Solved: Outdated Gemini Pro image pricing? By tile, or by ...

matvei · 09-28-2024 06:07 AM

I'm trying to understand the pricing for image inputs to Gemini Pro, which seems to be contradictory.

On this page, it's written that the token cost per image is calculated by splitting the image into tiles of 258 tokens each. So a larger image is likely to incur higher token costs than a smaller one. My rough calculations say a maximum sized image would require 16 tiles x 258 tokens/tile = 4,128 tokens.

Here's how tokens are calculated for images:

Gemini 1.0 Pro Vision: Each image accounts for 258 tokens.
Gemini 1.5 Flash and Gemini 1.5 Pro:
- If both dimensions of an image are less than or equal to 384 pixels, then 258 tokens are used.
- If one dimension of an image is greater than 384 pixels, then the image is cropped into tiles. Each tile size defaults to the smallest dimension (width or height) divided by 1.5. If necessary, each tile is adjusted so that it's not smaller than 256 pixels and not greater than 768 pixels. Each tile is then resized to 768x768 and uses 258 tokens.

But here, we see a fixed cost of $0.001315 per image (current Gemini Pro pricing). No mention of tiles or maximum dimensions for that price.
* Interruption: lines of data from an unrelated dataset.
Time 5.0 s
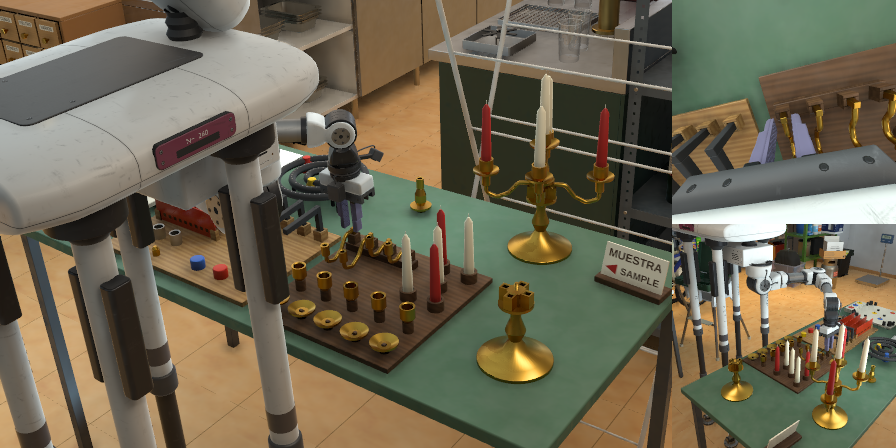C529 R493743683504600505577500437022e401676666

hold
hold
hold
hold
This seems to be contradictory. Anybody know which is the correct info?

AndrewB

Hi @matvei,

Each model has a maximum number of tokens that it can handle in a prompt and response. Knowing the token count of your prompt lets you know whether you've exceeded this limit or not. The token calculations outlined in the first link is useful when calculating or estimating the size of your total prompt, but it is not the cost of the prompt.
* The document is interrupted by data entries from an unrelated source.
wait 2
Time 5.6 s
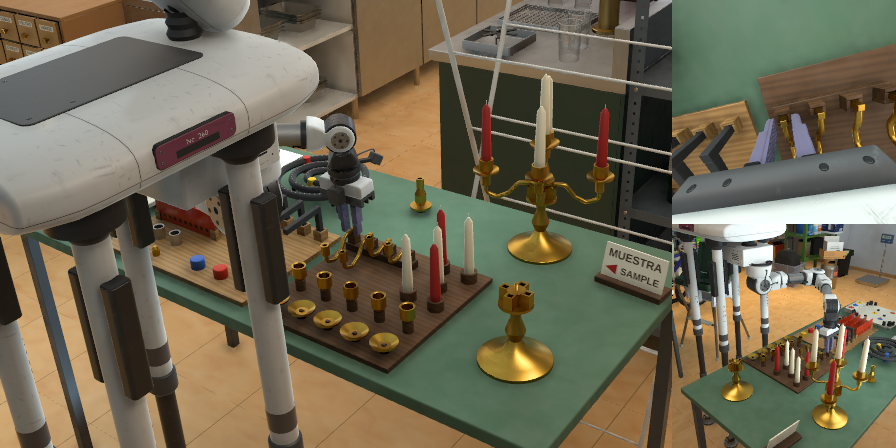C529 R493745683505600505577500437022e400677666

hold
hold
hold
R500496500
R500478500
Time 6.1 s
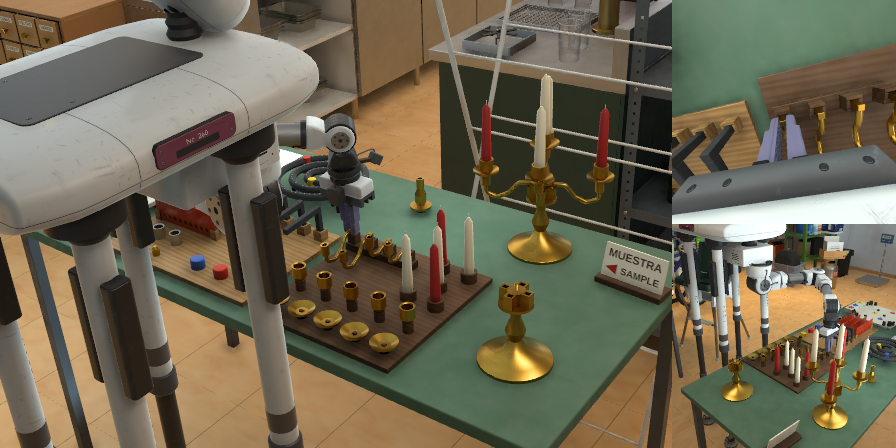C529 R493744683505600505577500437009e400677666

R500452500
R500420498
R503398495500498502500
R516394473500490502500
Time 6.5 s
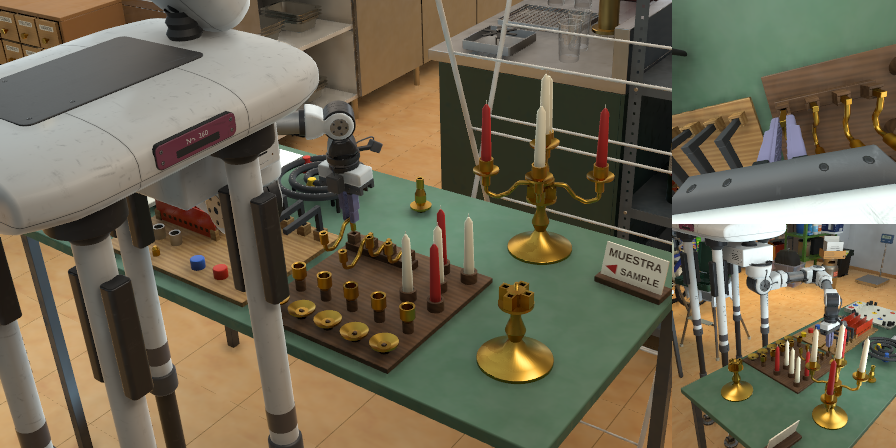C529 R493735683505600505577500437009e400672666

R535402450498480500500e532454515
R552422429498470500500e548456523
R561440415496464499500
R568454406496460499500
Your second link is the pricing of images in the prompt. As an example your billing report would have a line item that would include:

Gemini 1.5 Pro Image Input - Predictions (the SKU), XX images input, total $$ cost for images.
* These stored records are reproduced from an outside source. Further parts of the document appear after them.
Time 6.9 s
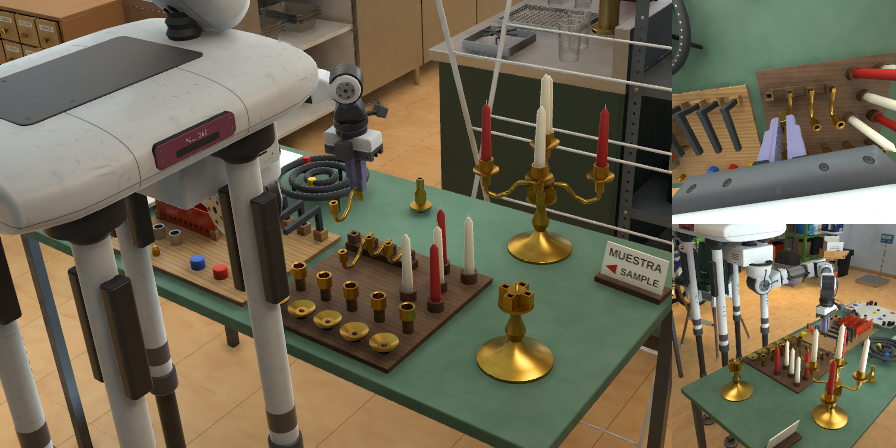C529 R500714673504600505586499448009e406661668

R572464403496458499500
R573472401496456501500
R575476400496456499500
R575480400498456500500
View solution in original post

AndrewB

Hi @matvei,

Each model has a maximum number of tokens that it can handle in a prompt and response. Knowing the token count of your prompt lets you know whether you've exceeded this limit or not. The token calculations outlined in the first link is useful when calculating or estimating the size of your total prompt, but it is not the cost of the prompt.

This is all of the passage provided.